Re: [PATCH] perf ordered_events: Optimise event object reuse

From: Jiri Olsa <jolsa@redhat.com>
To: Matt Fleming <matt@codeblueprint.co.uk>
Cc: Jiri Olsa <jolsa@kernel.org>,
	Arnaldo Carvalho de Melo <acme@redhat.com>,
	linux-kernel@vger.kernel.org
Subject: Re: [PATCH] perf ordered_events: Optimise event object reuse
Date: Wed, 20 May 2020 23:52:34 +0200	[thread overview]
Message-ID: <20200520215234.GO157452@krava> (raw)
In-Reply-To: <20200520130049.GC19431@codeblueprint.co.uk>

On Wed, May 20, 2020 at 02:00:49PM +0100, Matt Fleming wrote:
> On Mon, 18 May, at 02:04:08PM, Jiri Olsa wrote:
> > On Fri, May 15, 2020 at 10:01:51PM +0100, Matt Fleming wrote:
> > > ordered_event objects can be placed on the free object cache list in any
> > > order which means future allocations may not return objects at
> > > sequential locations in memory. Getting non-contiguous objects from the
> > > free cache has bad consequences when later iterating over those objects
> > > in ordered_events__queue().
> > > 
> > > For example, large perf.data files can contain trillions of events and
> > > since objects that are next to each other in the free cache linked list
> > > can point to pretty much anywhere in the object address space, lots of
> > > cycles in ordered_events__queue() are spent servicing DTLB misses.
> > > 
> > > Implement the free object cache using the in-kernel implementation of
> > > interval trees so that objects can always be allocated from the free
> > > object cache in sequential order, improving spatial locality and
> > > reducing DTLB misses.
> > > 
> > > Here are some numbers showing the speed up (reducing in execution time)
> > > when running perf sched latency on sched events data and perf report on
> > > HW_CPU_CYCLES.
> > 
> > really nice, few questions below
> > 
> > > 
> > >  $ perf stat --null -r 10 -- bash -c \
> > > 	"export PAGER=cat ; perf sched latency -i $file --stdio &>/dev/null"
> > > 
> > >   Nr events     File Size   Before    After    Speed up
> > > --------------  ---------  --------  -------  ----------
> > >   123318457470     29MB     0.2149    0.2440    -13.5%
> > 
> > should we be concerned about small data and the extra processing?
>  
> I didn't look into this slowdown originally because it's ~2.9 ms, but
> FYI it looks like this is caused by:
> 
>  - Longer code paths (more instructions)
>  - More branches
>  - More branch mispredicts
> 
> > maybe we could add some option that disables this, at leat to be
> > able to compare times in the future
>  
> Sure. Do you mean a command-line option or build-time config?

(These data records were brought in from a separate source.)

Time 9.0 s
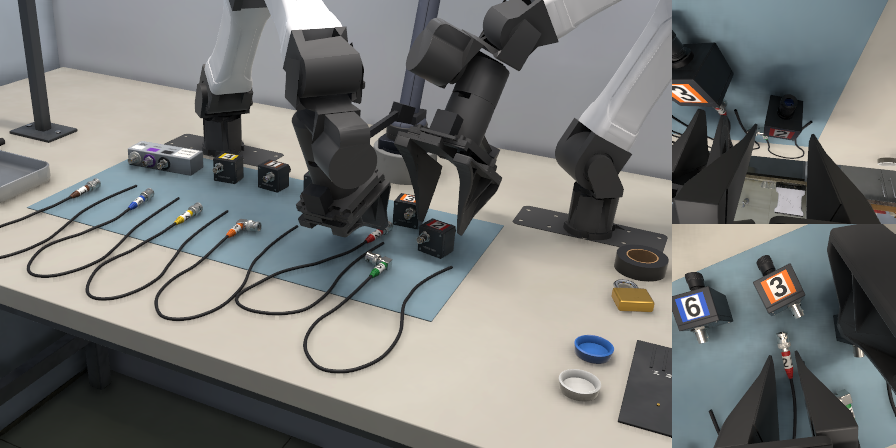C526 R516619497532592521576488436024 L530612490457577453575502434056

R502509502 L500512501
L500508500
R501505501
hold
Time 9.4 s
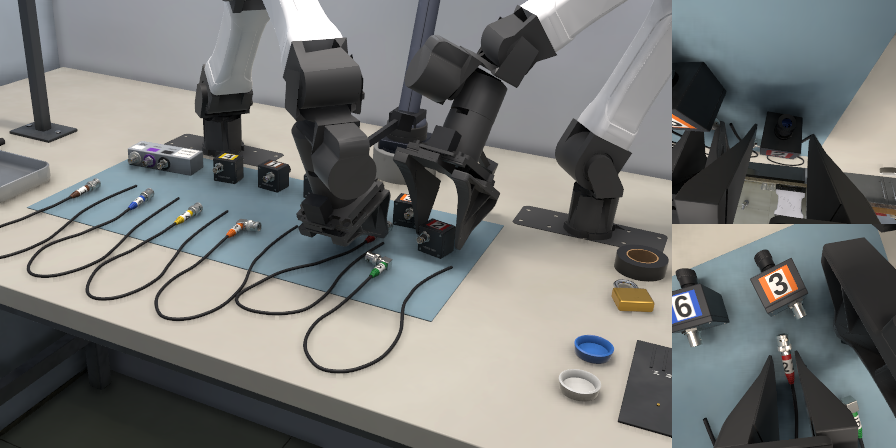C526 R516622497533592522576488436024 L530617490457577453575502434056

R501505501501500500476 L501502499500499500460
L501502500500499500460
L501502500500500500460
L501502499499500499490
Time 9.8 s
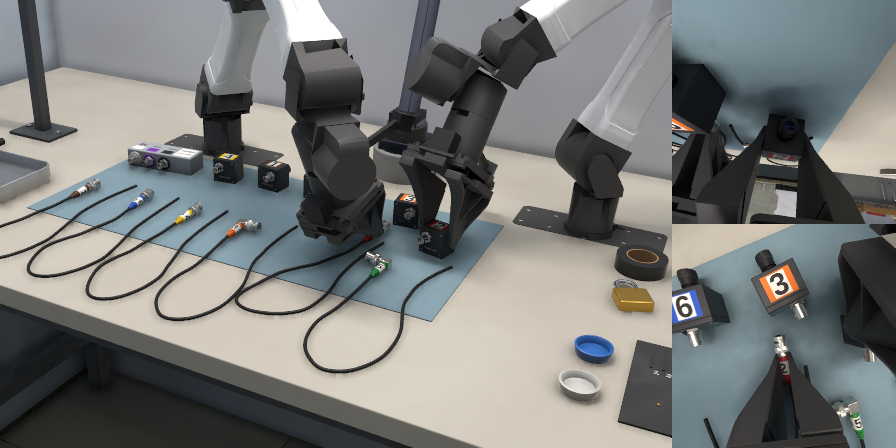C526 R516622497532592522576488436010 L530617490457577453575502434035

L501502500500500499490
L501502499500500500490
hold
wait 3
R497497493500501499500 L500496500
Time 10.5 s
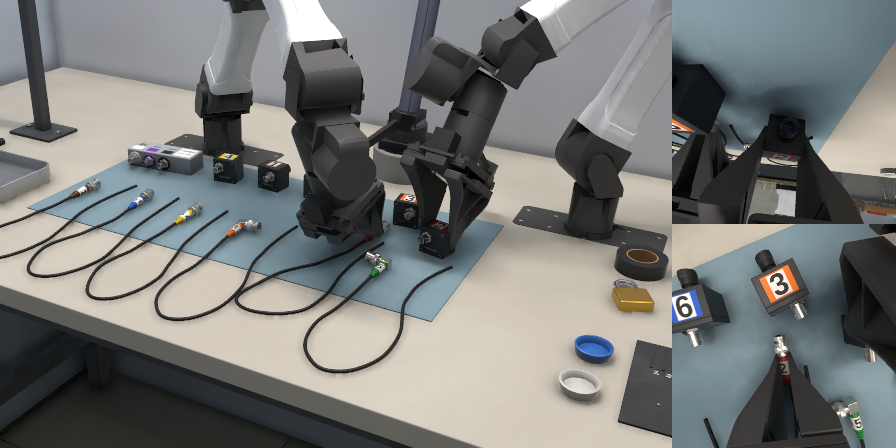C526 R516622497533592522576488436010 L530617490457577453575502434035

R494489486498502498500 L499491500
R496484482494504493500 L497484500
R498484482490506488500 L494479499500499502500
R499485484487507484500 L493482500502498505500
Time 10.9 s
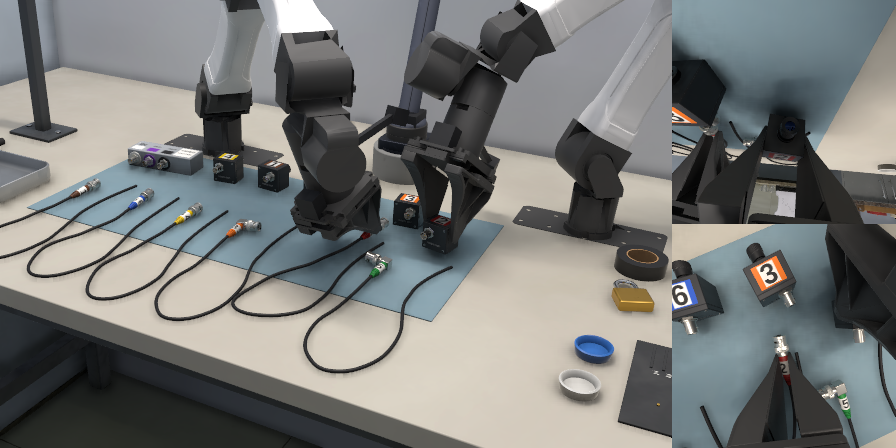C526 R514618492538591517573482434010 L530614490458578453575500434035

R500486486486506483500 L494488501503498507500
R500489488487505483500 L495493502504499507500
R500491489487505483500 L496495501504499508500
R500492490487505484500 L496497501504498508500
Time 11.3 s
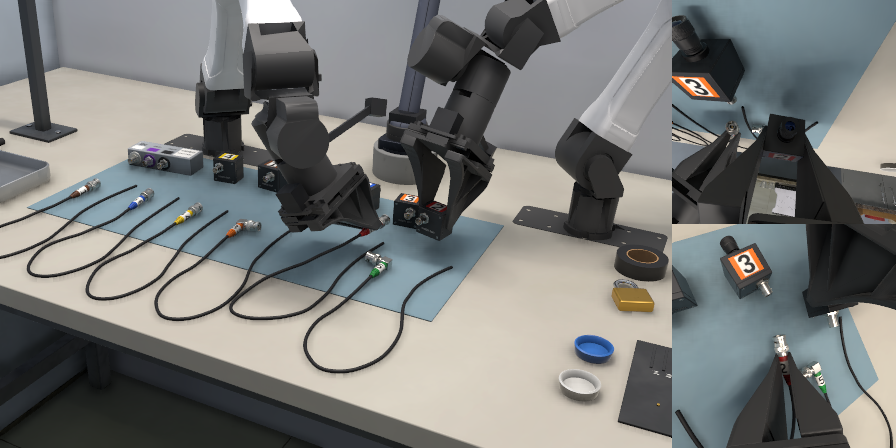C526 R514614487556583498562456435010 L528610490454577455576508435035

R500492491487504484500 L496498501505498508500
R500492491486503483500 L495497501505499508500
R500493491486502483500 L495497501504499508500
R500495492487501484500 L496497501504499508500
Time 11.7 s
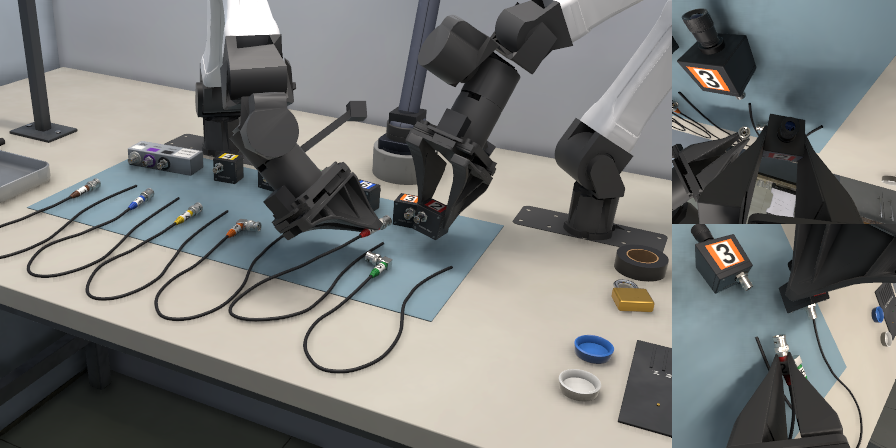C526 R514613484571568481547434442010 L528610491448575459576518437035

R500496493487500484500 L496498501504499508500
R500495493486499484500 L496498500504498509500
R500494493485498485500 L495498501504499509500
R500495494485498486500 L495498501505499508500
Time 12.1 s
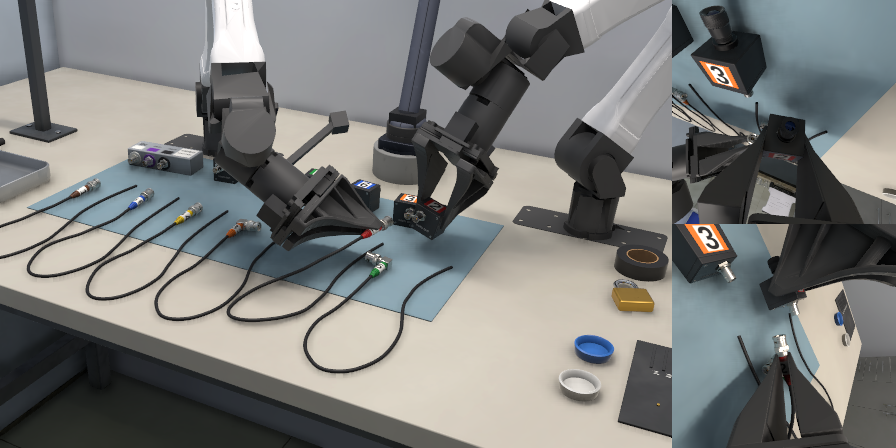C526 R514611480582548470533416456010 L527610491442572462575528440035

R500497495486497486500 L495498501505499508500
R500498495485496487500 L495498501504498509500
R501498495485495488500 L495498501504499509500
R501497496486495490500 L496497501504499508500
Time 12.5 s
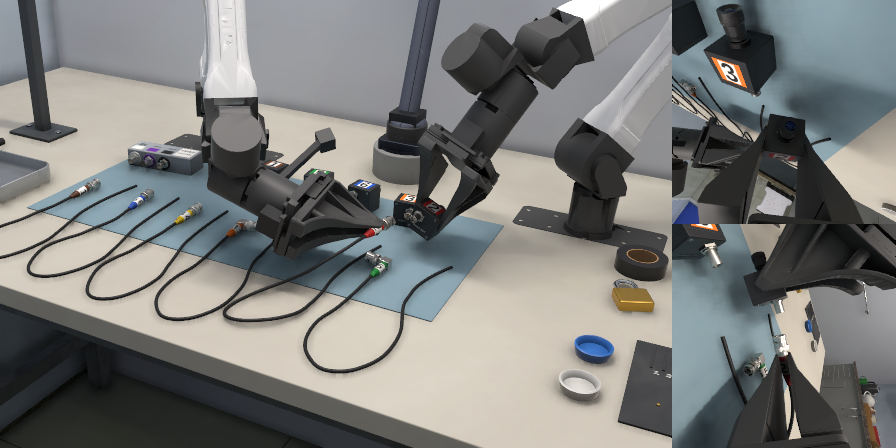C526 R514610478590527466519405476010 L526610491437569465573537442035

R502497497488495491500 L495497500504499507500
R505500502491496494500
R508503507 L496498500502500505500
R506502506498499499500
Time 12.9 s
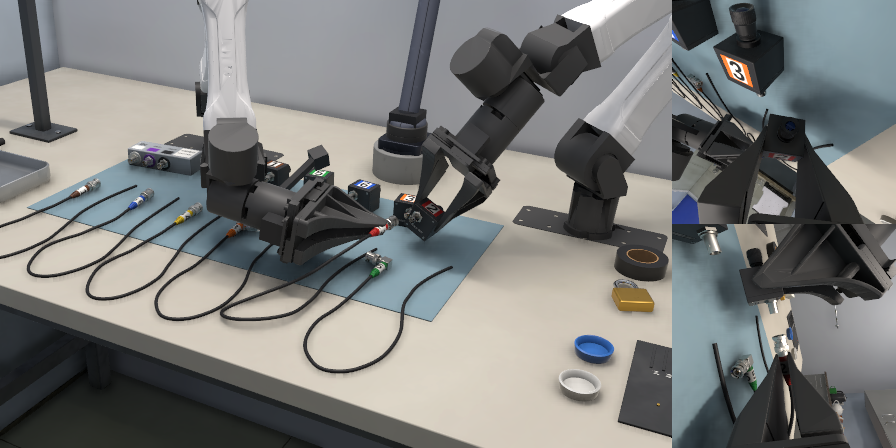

command line option would be great

SNIP

> > > diff --git a/tools/perf/tests/free-object-cache.c b/tools/perf/tests/free-object-cache.c
> > > new file mode 100644
> > > index 000000000000..e4395ece7d2b
> > > --- /dev/null
> > > +++ b/tools/perf/tests/free-object-cache.c
> > > @@ -0,0 +1,200 @@
> > > +// SPDX-License-Identifier: GPL-2.0
> > > +#include "tests.h"
> > > +#include <linux/kernel.h>
> > > +
> > > +#define ordered_events__flush_time __test_ordered_events__flush_time
> > > +#define ordered_events__first_time __test_ordered_events__first_time
> > > +#define ordered_events__delete __test_ordered_events__delete
> > > +#define ordered_events__init __test_ordered_events__init
> > > +#define ordered_events__free __test_ordered_events__free
> > > +#define ordered_events__queue __test_ordered_events__queue
> > > +#define ordered_events__reinit __test_ordered_events__reinit
> > > +#define ordered_events__flush __test_ordered_events__flush
> > 
> > I'm excited to see these tests, but why is above needed?
> > 
> > can't you use ordered-events interface as it is? you used only
> > exported functions right?
>  
> Nope, the tests in this file are unit tests so I'm testing
> free_cache_{get,put} which are file-local functions by #include'ing
> ordered-events.c.
> 
> The above define are required to avoid duplicate symbol errors at
> link-time, e.g.
> 
>   util/perf-in.o: In function `ordered_events__flush_time':
>   /home/matt/src/kernels/linux/tools/perf/util/ordered-events.c:461: multiple definition of `ordered_events__flush_time'
>   tests/perf-in.o:/home/matt/src/kernels/linux/tools/perf/tests/../util/ordered-events.c:461: first defined here
> 
> There are other ways to resolve this (linker flags to change the
> symbols) but I couldn't find any precedent with that, so this seemed
> like the easiest and most obvious solution. I'm happy to fix this up any
> other way if you have suggestions though.

hum, could we just make free_cache_{get,put} public?

thanks,
jirka